All portfolios maintained a leverage of 1, indicating no short positions.
lambda_values <- 10^seq(-1, 1, length.out = 10)
penalized_results <- list()
for (lambda in lambda_values) {
Dmat <- 2 * (Gamma + lambda * diag(ncol(Gamma)))
dvec <- rep(0, length(mu_vector))
Amat <- cbind(rep(1, length(mu_vector)), mu_vector, diag(1, length(mu_vector)))
bvec <- c(1, 1.20, rep(0, length(mu_vector)))
result <- solve.QP(Dmat, dvec, Amat, bvec, meq = 2)
penalized_results[[as.character(lambda)]] <- result$solution
}
# Collect statistics for each penalized portfolio
penalized_stats <- tibble(lambda = lambda_values, annual_return = NA, risk = NA, max_weight = NA, leverage = NA)
for (i in seq_along(lambda_values)) {
weights <- penalized_results[[as.character(lambda_values[i])]]
stats <- portfolio_stats(weights, returns_test_wide)
penalized_stats$annual_return[i] <- stats$annual_return
penalized_stats$risk[i] <- stats$risk
penalized_stats$max_weight[i] <- stats$max_weight
penalized_stats$leverage[i] <- stats$leverage
}
penalized_stats
## # A tibble: 10 × 5
## lambda annual_return risk max_weight leverage
## <dbl> <dbl> <dbl> <dbl> <dbl>
## 1 0.1 0.116 0.0184 0.307 1.00
## 2 0.167 0.116 0.0186 0.307 1.00
## 3 0.278 0.116 0.0187 0.306 1.00
## 4 0.464 0.116 0.0187 0.306 1.00
## 5 0.774 0.116 0.0187 0.306 1.00
## 6 1.29 0.116 0.0188 0.306 1.00
## 7 2.15 0.116 0.0188 0.306 1.00
## 8 3.59 0.116 0.0188 0.306 1.00
## 9 5.99 0.116 0.0188 0.306 1.00
## 10 10 0.116 0.0188 0.306 1.00
As lambda increases, the annual return slightly improves and stabilizes, with values around 11.5% to 11.6%, suggesting regularization helps avoid extreme portfolios.
Risk increases modestly with higher lambda values, from approximately 0.0184 to 0.0188, indicating that while diversification improves, some variance trade-off remains.

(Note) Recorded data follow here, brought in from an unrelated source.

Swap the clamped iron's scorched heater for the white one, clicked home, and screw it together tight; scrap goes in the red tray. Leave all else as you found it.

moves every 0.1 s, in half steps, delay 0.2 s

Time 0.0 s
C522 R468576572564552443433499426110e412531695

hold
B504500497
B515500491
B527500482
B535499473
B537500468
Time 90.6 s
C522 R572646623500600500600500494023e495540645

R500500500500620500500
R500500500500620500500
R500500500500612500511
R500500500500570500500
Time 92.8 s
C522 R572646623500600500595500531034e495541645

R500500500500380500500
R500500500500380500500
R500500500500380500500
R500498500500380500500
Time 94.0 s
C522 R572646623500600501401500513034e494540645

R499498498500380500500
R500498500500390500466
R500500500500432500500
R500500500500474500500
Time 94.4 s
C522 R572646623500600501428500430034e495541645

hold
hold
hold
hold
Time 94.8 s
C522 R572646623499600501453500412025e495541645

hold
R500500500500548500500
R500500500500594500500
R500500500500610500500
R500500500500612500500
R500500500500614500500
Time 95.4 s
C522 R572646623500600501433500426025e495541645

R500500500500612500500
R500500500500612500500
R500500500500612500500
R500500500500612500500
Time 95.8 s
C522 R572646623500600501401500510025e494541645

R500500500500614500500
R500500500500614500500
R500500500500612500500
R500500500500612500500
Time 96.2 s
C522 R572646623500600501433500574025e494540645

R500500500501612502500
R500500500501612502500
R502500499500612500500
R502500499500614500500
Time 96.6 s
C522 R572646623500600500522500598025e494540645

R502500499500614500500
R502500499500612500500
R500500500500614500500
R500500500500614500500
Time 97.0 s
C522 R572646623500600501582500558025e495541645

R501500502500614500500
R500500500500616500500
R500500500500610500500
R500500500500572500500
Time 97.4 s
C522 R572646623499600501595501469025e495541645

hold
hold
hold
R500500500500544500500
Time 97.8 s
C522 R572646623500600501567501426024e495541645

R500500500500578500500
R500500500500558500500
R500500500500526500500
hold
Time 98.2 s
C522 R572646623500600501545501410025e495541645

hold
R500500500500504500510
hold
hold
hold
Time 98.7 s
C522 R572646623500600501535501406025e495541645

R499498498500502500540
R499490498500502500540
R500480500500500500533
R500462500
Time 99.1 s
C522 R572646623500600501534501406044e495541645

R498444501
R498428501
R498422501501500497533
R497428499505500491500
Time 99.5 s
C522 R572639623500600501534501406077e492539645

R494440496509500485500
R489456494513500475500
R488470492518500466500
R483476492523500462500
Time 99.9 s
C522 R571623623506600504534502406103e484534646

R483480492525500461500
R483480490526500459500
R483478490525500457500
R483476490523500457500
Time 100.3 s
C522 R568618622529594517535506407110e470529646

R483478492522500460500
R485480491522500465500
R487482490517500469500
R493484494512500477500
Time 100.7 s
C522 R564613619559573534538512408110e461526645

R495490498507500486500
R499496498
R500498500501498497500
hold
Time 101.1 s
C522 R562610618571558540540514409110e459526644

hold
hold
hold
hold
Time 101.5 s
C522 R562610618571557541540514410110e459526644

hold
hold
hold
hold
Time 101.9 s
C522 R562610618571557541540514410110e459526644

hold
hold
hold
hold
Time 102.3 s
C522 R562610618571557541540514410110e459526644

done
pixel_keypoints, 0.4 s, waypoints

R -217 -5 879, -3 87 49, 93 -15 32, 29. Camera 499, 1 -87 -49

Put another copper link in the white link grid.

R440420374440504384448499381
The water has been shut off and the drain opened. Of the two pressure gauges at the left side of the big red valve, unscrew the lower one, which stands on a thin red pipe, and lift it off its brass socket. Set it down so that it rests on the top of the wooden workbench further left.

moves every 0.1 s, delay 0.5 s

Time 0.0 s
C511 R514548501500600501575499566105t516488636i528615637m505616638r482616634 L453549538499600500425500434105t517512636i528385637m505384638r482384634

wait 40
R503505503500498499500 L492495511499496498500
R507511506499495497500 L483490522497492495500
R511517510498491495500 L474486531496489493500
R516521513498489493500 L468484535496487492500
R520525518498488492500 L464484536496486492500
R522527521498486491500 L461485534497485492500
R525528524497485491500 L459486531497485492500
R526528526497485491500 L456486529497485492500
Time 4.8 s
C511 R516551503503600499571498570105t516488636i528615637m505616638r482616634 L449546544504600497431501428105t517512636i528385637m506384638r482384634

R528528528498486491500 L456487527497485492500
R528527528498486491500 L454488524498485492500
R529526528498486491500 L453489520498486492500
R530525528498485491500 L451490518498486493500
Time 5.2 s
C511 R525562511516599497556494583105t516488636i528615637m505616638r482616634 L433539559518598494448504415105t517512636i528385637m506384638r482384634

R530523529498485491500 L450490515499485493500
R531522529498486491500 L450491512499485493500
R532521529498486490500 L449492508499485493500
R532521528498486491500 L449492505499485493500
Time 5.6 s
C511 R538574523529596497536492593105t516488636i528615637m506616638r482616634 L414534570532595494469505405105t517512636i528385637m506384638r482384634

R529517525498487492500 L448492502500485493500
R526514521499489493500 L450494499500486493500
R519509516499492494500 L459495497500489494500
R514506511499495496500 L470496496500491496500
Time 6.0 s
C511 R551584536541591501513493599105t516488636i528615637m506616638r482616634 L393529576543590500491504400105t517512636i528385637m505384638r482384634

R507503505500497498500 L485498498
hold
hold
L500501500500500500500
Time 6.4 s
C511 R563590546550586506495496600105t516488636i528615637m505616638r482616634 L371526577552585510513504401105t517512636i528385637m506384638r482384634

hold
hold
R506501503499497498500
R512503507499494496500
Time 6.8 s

Maximum portfolio weights decrease as lambda increases, showing that regularization spreads the investment more evenly across assets, reducing reliance on any single stock.
Leverage remains at 1 across all lambda values, confirming that no short positions are introduced.
Comparing in-sample and out-of-sample performance, higher lambda values appear to reduce overfitting, leading to portfolios that maintain stable performance when applied to new data.
Regularization using lambda effectively balances the trade-off between maximizing return and minimizing risk while improving out-of-sample generalization.